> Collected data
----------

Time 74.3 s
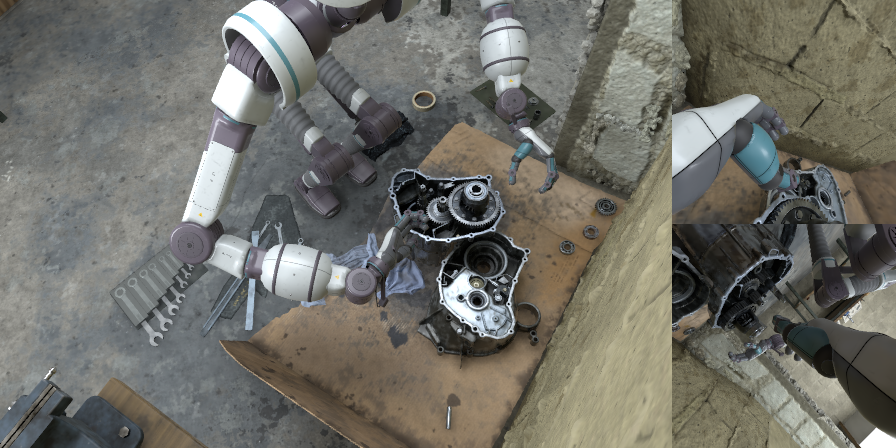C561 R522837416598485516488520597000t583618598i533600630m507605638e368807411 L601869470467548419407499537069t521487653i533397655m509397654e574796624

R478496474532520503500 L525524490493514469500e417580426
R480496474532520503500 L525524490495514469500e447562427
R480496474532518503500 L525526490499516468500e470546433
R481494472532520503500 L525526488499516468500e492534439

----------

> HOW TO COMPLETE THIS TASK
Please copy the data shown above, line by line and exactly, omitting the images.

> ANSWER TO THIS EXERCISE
Time 74.3 s
C561 R522837416598485516488520597000t583618598i533600630m507605638e368807411 L601869470467548419407499537069t521487653i533397655m509397654e574796624

R478496474532520503500 L525524490493514469500e417580426
R480496474532520503500 L525524490495514469500e447562427
R480496474532518503500 L525526490499516468500e470546433
R481494472532520503500 L525526488499516468500e492534439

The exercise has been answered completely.